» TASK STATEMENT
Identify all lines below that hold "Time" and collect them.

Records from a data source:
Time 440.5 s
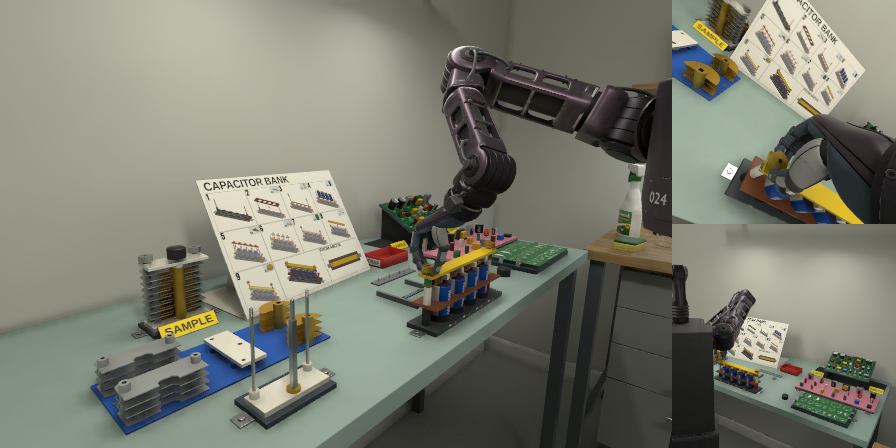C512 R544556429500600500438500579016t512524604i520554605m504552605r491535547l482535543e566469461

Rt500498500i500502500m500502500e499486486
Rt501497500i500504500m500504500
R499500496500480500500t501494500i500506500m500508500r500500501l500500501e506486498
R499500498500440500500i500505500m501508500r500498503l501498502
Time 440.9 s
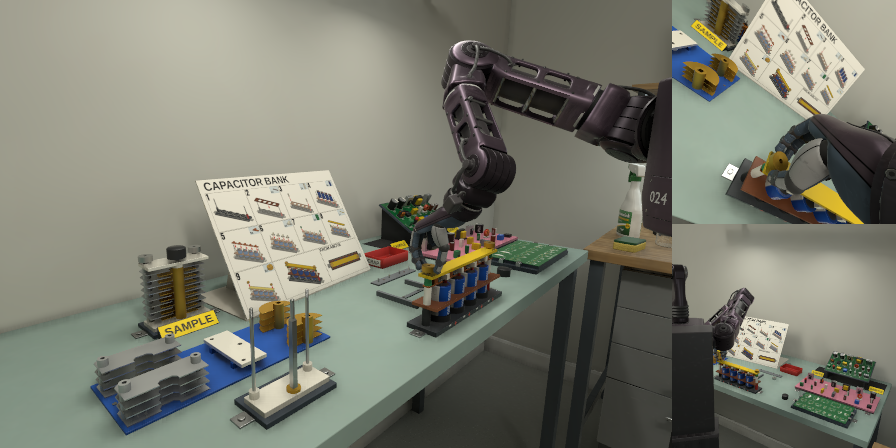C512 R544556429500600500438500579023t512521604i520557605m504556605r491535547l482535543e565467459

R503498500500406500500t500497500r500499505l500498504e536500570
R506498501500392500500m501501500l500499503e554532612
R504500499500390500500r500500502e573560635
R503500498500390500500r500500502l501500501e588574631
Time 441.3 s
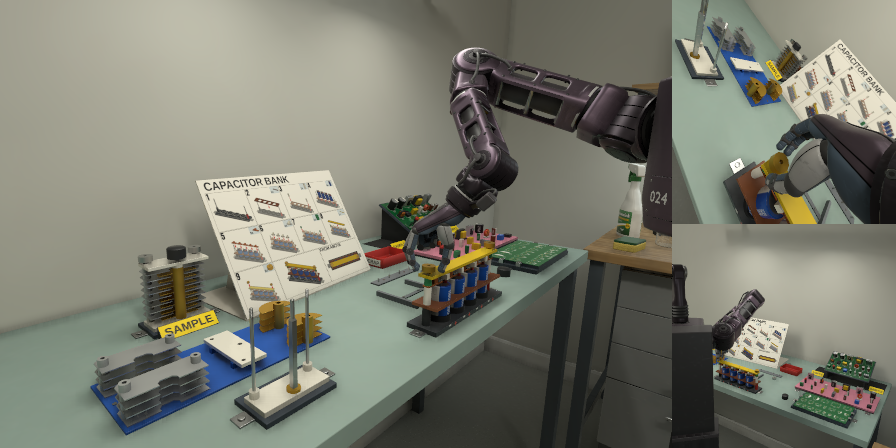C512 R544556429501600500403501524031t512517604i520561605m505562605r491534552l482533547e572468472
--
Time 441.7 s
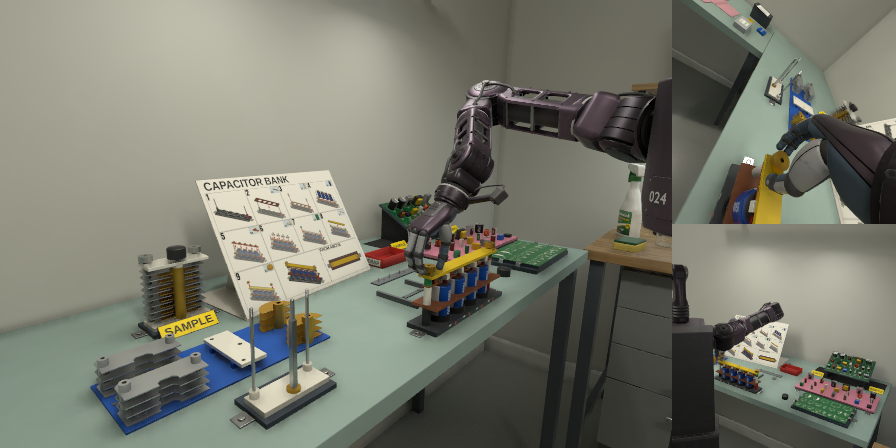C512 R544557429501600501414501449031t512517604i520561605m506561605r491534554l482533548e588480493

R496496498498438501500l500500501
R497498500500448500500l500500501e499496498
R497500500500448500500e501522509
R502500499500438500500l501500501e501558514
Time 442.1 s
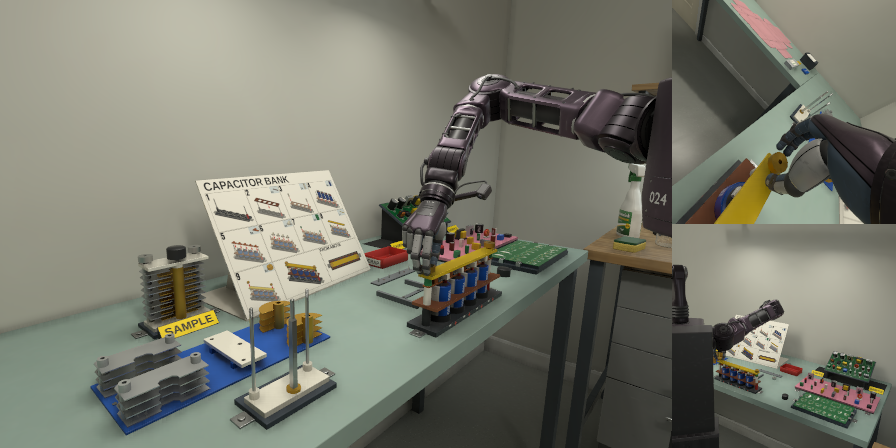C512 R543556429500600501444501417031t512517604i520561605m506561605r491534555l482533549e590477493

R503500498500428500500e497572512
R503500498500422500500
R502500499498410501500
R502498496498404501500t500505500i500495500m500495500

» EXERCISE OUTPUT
Time 440.5 s
Time 440.9 s
Time 441.3 s
Time 441.7 s
Time 442.1 s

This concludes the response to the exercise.